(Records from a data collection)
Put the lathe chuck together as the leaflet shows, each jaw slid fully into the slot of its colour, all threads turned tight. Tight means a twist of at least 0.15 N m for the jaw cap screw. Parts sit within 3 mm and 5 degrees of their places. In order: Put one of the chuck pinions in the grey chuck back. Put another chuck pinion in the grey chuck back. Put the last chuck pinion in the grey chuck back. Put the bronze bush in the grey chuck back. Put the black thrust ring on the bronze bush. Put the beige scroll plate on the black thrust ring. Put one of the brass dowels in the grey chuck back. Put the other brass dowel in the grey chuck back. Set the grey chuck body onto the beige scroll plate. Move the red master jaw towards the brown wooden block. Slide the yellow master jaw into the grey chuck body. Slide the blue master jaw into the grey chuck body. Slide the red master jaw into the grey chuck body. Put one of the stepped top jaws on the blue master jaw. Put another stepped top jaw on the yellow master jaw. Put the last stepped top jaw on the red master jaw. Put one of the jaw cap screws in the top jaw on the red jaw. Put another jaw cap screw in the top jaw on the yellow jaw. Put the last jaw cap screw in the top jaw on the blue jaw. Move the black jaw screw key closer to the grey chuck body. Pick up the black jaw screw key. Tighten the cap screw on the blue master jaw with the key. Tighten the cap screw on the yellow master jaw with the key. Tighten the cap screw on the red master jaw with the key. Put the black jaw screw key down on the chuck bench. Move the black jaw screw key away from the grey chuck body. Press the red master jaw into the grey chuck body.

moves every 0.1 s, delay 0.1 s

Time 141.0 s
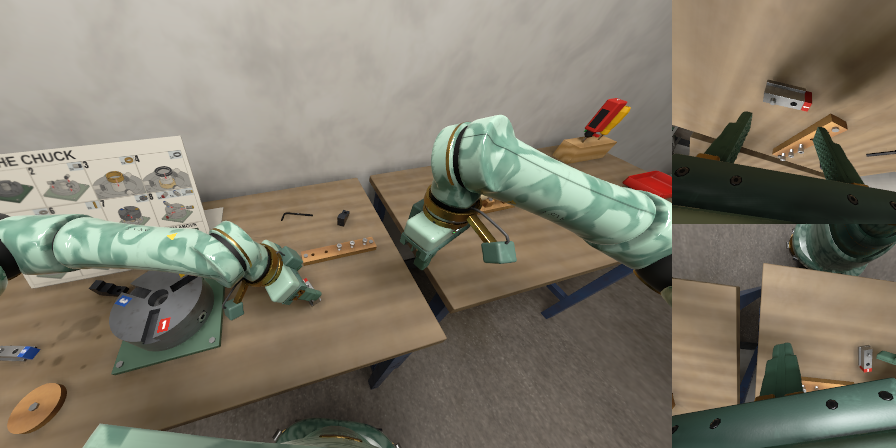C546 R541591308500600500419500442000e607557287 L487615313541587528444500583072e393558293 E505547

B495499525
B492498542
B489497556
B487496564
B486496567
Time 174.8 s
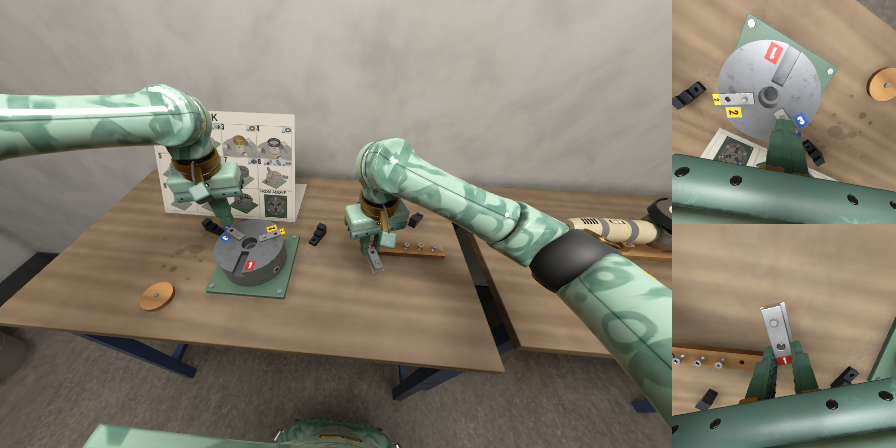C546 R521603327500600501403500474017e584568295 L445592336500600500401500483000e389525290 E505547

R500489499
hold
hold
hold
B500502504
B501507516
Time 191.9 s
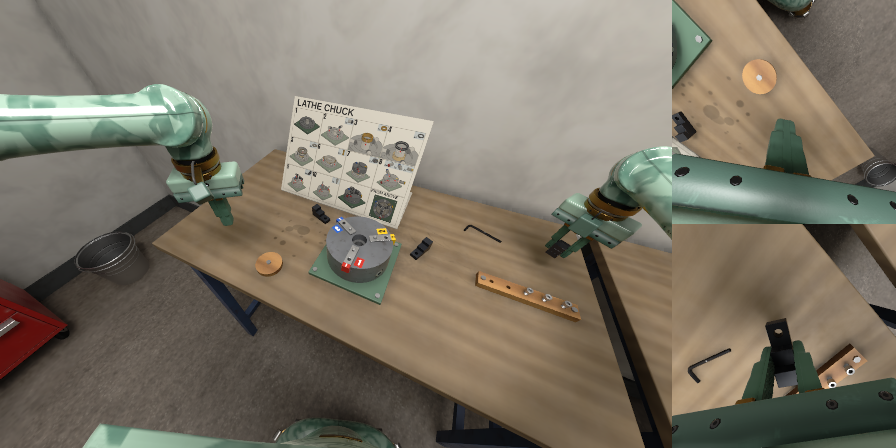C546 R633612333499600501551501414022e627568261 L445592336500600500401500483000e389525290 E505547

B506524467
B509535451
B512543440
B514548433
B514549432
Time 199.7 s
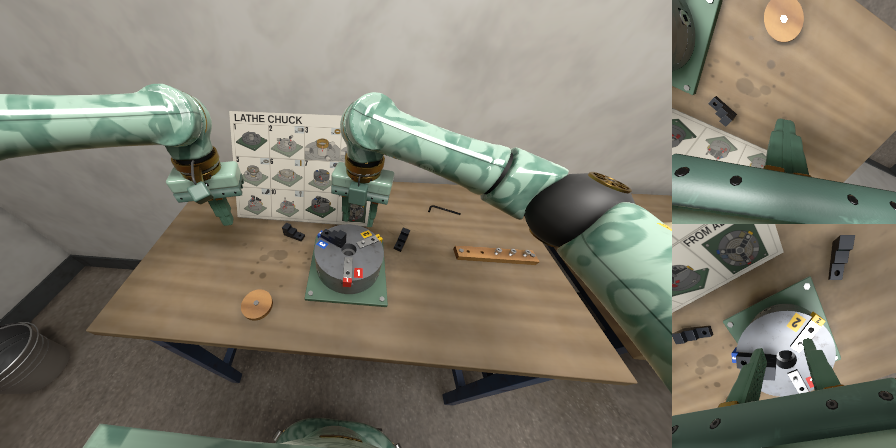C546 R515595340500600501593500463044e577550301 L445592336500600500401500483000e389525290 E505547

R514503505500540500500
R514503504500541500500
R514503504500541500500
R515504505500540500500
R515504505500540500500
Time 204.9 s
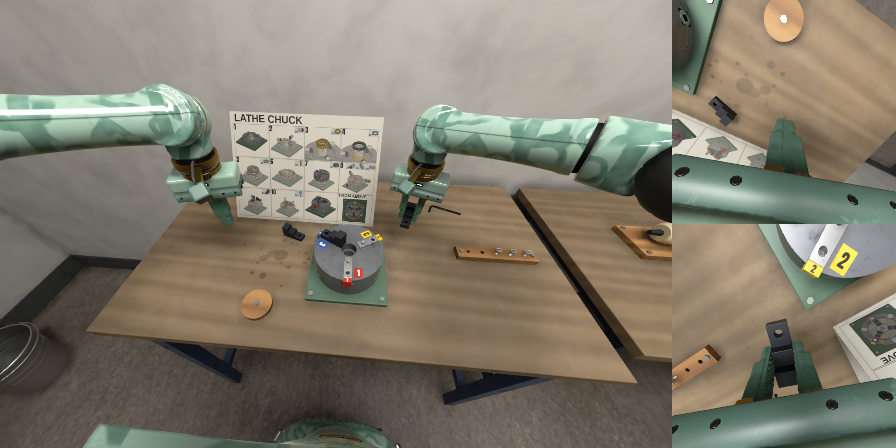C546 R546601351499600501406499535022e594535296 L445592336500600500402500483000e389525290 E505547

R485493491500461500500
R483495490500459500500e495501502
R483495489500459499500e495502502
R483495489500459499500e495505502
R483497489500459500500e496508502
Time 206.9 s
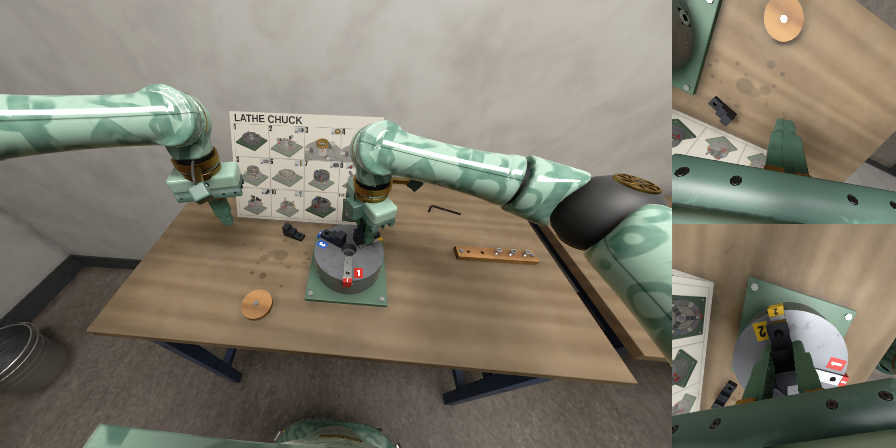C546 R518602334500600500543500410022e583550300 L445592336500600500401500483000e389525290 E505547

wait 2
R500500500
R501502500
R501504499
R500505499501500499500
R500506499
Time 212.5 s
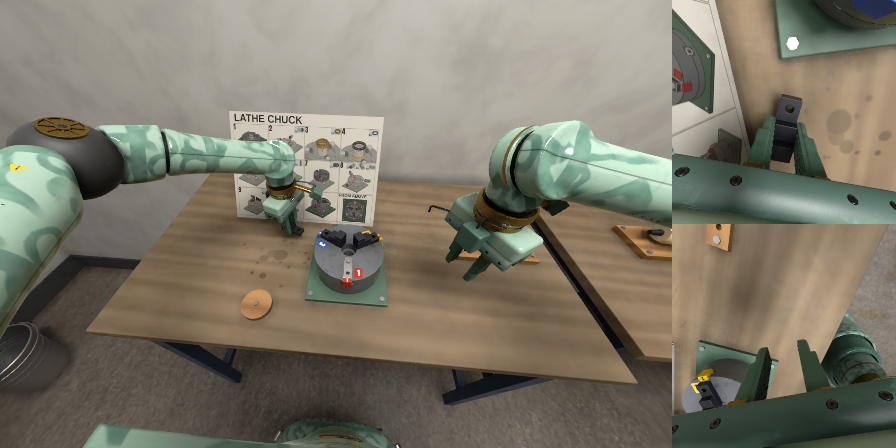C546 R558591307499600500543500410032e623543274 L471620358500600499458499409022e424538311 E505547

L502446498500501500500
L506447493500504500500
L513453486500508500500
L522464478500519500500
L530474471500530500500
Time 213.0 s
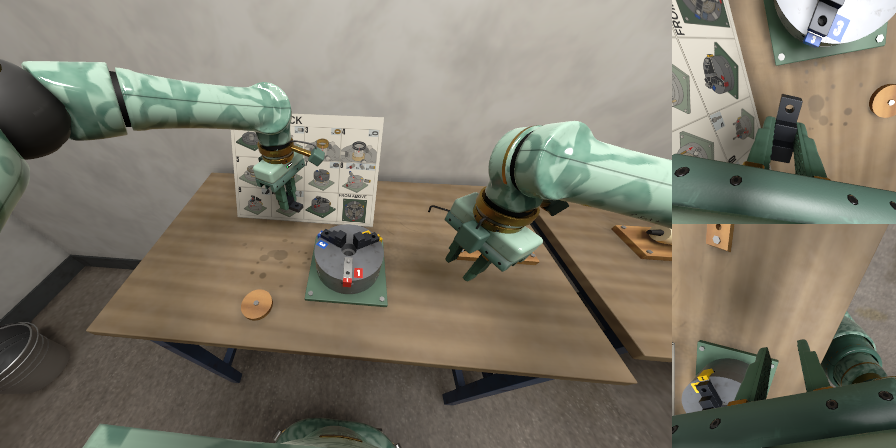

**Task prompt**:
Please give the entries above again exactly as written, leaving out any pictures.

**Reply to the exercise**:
Put the lathe chuck together as the leaflet shows, each jaw slid fully into the slot of its colour, all threads turned tight. Tight means a twist of at least 0.15 N m for the jaw cap screw. Parts sit within 3 mm and 5 degrees of their places. In order: Put one of the chuck pinions in the grey chuck back. Put another chuck pinion in the grey chuck back. Put the last chuck pinion in the grey chuck back. Put the bronze bush in the grey chuck back. Put the black thrust ring on the bronze bush. Put the beige scroll plate on the black thrust ring. Put one of the brass dowels in the grey chuck back. Put the other brass dowel in the grey chuck back. Set the grey chuck body onto the beige scroll plate. Move the red master jaw towards the brown wooden block. Slide the yellow master jaw into the grey chuck body. Slide the blue master jaw into the grey chuck body. Slide the red master jaw into the grey chuck body. Put one of the stepped top jaws on the blue master jaw. Put another stepped top jaw on the yellow master jaw. Put the last stepped top jaw on the red master jaw. Put one of the jaw cap screws in the top jaw on the red jaw. Put another jaw cap screw in the top jaw on the yellow jaw. Put the last jaw cap screw in the top jaw on the blue jaw. Move the black jaw screw key closer to the grey chuck body. Pick up the black jaw screw key. Tighten the cap screw on the blue master jaw with the key. Tighten the cap screw on the yellow master jaw with the key. Tighten the cap screw on the red master jaw with the key. Put the black jaw screw key down on the chuck bench. Move the black jaw screw key away from the grey chuck body. Press the red master jaw into the grey chuck body.

moves every 0.1 s, delay 0.1 s

Time 141.0 s
C546 R541591308500600500419500442000e607557287 L487615313541587528444500583072e393558293 E505547

B495499525
B492498542
B489497556
B487496564
B486496567
Time 174.8 s
C546 R521603327500600501403500474017e584568295 L445592336500600500401500483000e389525290 E505547

R500489499
hold
hold
hold
B500502504
B501507516
Time 191.9 s
C546 R633612333499600501551501414022e627568261 L445592336500600500401500483000e389525290 E505547

B506524467
B509535451
B512543440
B514548433
B514549432
Time 199.7 s
C546 R515595340500600501593500463044e577550301 L445592336500600500401500483000e389525290 E505547

R514503505500540500500
R514503504500541500500
R514503504500541500500
R515504505500540500500
R515504505500540500500
Time 204.9 s
C546 R546601351499600501406499535022e594535296 L445592336500600500402500483000e389525290 E505547

R485493491500461500500
R483495490500459500500e495501502
R483495489500459499500e495502502
R483495489500459499500e495505502
R483497489500459500500e496508502
Time 206.9 s
C546 R518602334500600500543500410022e583550300 L445592336500600500401500483000e389525290 E505547

wait 2
R500500500
R501502500
R501504499
R500505499501500499500
R500506499
Time 212.5 s
C546 R558591307499600500543500410032e623543274 L471620358500600499458499409022e424538311 E505547

L502446498500501500500
L506447493500504500500
L513453486500508500500
L522464478500519500500
L530474471500530500500
Time 213.0 s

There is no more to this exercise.